We hardly get the feeling O’Neal’s playing both sides of the equation. It crystallizes in the narrative’s underpinnings that he’s an unreliable narrator. It would’ve behooved screenwriters King and Will Berson (who work from a story by Keith and Kenneth Lucas) to show him more conflicted or haunted by his actions. The burden of his lies weighing on him – if they did at all – is restrained. So much so, the tempering obscures dramatic heft. His duplicity only affects him in a few spots: O’Neal is made at one meeting between the Black Panthers and the Crowns, raising some suspicion within his own party. This provides some stakes and tension. Later, paranoia about his potentially compromised identity surfaces briefly, when he’s spooked by hearing that another informant was caught and tortured. But it’s not an ongoing struggle for him. It’s abundantly clear he’s an unsympathetic protagonist whose actions hurt his community. It’s a shame the film fails to dig further into his stark contrast with Hampton, who’s practically canonized through his stirring efforts. 

We also are kept waiting for the trio’s psychological and physical stakes to better intertwine – especially Mitchell and Hampton’s ideals since they’re both fighting a war to make the country a better place, just on opposite sides. Their goals are similar, only they’re both going about it wrong. We glimpse the metaphorical veil dropping on Mitchell’s blind devotion to his career and country. But there’s no change motivating him any further.

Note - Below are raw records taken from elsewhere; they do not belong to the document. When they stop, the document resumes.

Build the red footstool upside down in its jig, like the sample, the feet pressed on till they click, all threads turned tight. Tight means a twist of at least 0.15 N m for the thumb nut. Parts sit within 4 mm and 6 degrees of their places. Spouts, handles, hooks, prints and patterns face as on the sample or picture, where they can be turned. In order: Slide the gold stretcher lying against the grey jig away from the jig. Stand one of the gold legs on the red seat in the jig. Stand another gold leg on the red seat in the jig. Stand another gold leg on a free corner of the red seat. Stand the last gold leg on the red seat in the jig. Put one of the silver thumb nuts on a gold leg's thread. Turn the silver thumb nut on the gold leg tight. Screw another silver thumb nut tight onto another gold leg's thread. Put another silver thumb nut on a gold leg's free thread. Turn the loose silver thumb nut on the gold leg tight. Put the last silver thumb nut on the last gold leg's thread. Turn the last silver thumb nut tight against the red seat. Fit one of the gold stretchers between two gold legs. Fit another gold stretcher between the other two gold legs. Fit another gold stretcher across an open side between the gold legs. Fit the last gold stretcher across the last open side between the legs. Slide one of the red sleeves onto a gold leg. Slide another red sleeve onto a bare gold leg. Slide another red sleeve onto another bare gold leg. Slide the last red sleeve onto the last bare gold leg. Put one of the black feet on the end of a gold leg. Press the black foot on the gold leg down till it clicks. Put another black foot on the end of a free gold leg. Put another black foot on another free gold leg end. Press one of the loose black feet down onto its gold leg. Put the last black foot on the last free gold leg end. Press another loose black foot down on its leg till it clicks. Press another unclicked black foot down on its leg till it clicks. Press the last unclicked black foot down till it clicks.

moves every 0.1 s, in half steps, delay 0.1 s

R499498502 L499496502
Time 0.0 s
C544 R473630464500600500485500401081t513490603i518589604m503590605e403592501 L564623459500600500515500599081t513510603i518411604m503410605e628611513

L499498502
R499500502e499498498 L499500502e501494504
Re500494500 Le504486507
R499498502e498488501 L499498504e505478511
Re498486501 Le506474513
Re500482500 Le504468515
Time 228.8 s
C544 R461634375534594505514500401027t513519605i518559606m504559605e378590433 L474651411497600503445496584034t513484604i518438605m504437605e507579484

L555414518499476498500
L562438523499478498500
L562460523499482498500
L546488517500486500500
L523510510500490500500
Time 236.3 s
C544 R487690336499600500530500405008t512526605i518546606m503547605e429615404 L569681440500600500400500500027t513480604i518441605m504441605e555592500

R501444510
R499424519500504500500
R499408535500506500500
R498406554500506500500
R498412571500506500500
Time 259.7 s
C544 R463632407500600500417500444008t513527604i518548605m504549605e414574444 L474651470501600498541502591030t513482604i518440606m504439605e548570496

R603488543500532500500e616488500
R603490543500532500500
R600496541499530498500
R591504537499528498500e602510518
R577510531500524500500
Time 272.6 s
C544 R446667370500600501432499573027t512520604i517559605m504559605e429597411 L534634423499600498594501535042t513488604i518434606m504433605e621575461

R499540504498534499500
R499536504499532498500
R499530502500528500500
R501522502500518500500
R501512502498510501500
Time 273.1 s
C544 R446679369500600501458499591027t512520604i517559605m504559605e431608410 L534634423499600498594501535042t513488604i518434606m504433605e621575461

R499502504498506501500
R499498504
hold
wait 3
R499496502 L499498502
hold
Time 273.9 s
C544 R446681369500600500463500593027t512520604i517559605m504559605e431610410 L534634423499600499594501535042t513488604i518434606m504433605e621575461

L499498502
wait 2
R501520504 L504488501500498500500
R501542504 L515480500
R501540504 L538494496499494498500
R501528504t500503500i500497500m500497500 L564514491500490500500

The film falls into a pattern frequently traced by other Mob Informant Movies. Perhaps had this could’ve fared better as a series, going deeper into illuminating and provocative details, character arcs and complexities. Still, the filmmakers could’ve done the same by being more efficient with their two hour plus run time. It experiences difficulties reconciling the real O’Neal seen at the end of the film with the one it portrays throughout. Maybe that’s because he was a man wrestling with his own betrayal, and he himself lost his own soul.  

Grade: 3.5 out of 5

JUDAS AND THE BLACK MESSIAH premiered at the Sundance Film Festival on February 1. It will be in select theaters and on HBOMax on February 12.